MATTHYS POTGIETER:  The challenge in the courts is that they say that for people with informal jobs, who do not have a bank statement for three months, or do not have a bank cheque or a pay slip, do not have room within the National Credit Act to actually apply for credit. The National Credit Act also stipulates in Section 60 that all South African consumers have the right to apply for credit, and it should be non-discriminatory. So it’s basically saying that the National Credit Act at the moment does show some areas of discrimination because one has to have three months’ bank statements or has to show proof of income in the form of a pay slip. The National Credit Act on April 1 did not change. Some documentation that I read earlier on said that the National Credit Regulator is possibly going to appeal that specific court order that came out in March.

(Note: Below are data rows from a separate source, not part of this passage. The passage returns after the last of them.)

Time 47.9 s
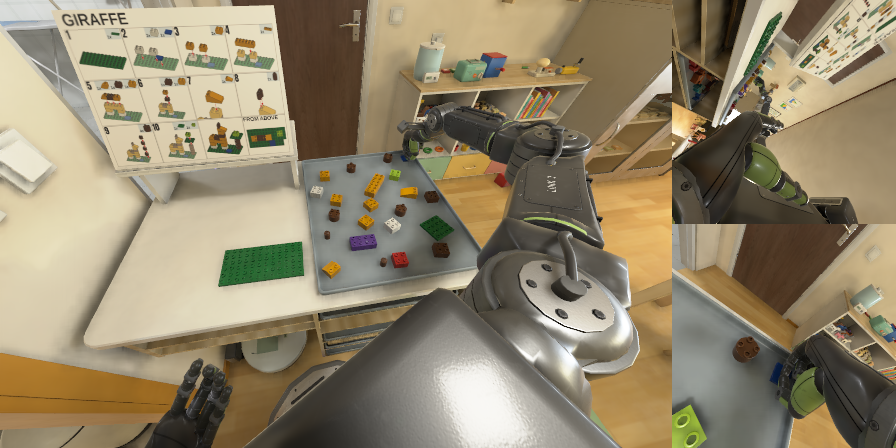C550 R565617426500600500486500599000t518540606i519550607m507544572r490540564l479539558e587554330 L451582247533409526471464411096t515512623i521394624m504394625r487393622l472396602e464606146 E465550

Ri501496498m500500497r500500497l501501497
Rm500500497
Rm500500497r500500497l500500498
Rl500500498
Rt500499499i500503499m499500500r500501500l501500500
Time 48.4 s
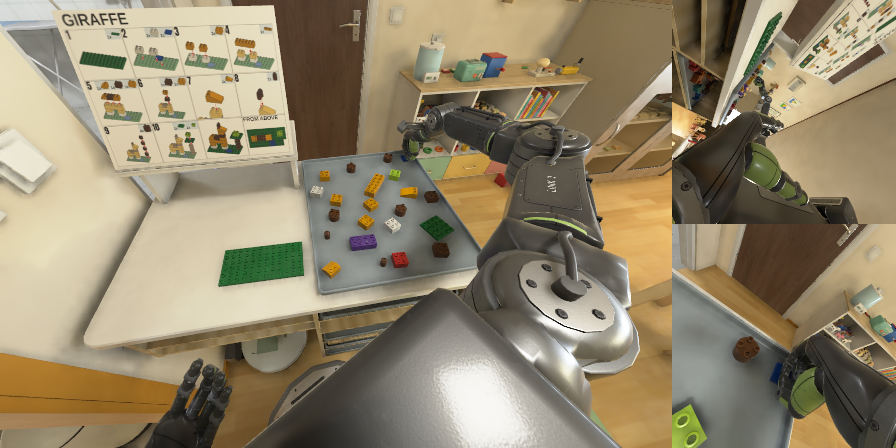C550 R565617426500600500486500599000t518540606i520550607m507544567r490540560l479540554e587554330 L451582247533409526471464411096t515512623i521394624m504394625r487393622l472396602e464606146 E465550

To just make sure that South Africans understand, it doesn’t mean that you can go out and make credit now, and you don’t have to show proof of income. If you do have proof of income, you still have to show that. Also we have to have a look at who brought this case to court. This is not necessarily someone like a bank; it’s a big retail institution that has brought this specific case to the court to have a look at. So we have to have a look at that in context as well, as to why they are doing it, what their strategy is. I also know that someone like First National Bank said that their policies are not going to change. They are still going to ask for payslips and still going to ask for three months’ bank statements. I think that some of the big players when it comes to credit providers will have a look at their internal policies and then use their discretion.

What has changed on the debt review and National Credit Act side – the only inclusion is that there were some changes as to fees, but also that each credit agreement should now be investigated for reckless credit, which is really a good thing for the South African consumer, to make sure that reckless credit is not something that happens in future in our country.

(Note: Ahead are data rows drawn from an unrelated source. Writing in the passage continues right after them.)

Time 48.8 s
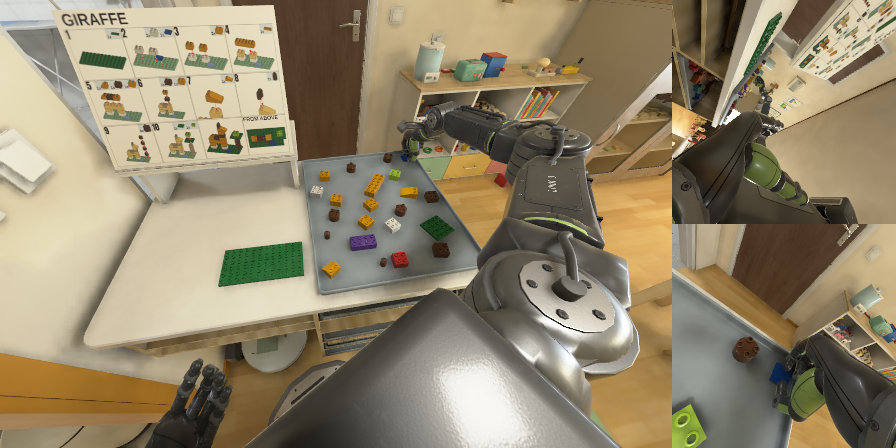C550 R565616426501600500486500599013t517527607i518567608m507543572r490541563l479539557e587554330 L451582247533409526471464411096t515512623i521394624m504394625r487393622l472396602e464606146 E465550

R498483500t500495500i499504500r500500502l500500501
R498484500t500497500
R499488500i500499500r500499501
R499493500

WARREN THOMPSON:  Obviously the risk is if we don’t extend credit to people formally employed there could be a whole range of unintended consequences. What do you think could be the fallout from that?

MATTHYS POTGIETER:  Well, if we have a look at the consequences of that, that credit provider that grants credit to that person who is not formally employed, if they do not actually follow all the rules and make sure that that person will be able to pay that credit, they will be the person [to lose] in the end. So I think the onus is really on those credit providers that are doing the affordability assessment, that are granting that credit, to really make sure that consumers can honour the agreement that they sign.

WARREN THOMPSON:  When the National Credit Act came into existence in 2007, if I’m not mistaken, the industry probably needed regulation. Are we getting to the point now where perhaps the issues that we are facing are not so much around whether there are rules and laws to protect various parties, but it’s more enforcement and that we might have a bit of bureaucratic overreach, so speak?

MATTHYS POTGIETER:  I think it really is about affordability. I think with the National Credit Regulator and the Act, which have been running for almost 10 years, this really could work. And I think we are getting to a point where things are being more regulated for both sides – for the credit provider as well as for the consumer.

But, going back to the point that you mentioned earlier about South Africans who are possibly in the habit of taking on credit, I think that is where it really comes in. And as a company we see that South African consumers need to take charge of their finances. Your personal finances are your personal responsibility. Rules and regulations are out there to protect you as well as to protect the credit provider. But first and foremost, you have to take control for yourself.

WARREN THOMPSON:  Alright, Matthys, we are going to have to leave it there. But I think that last sentence is very important . Obviously people need to understand what they are getting themselves into and be super-conservative in ensuring that they can afford many of these obligations.

Thank you very much for your insights, and we look forward to chatting to you in the future.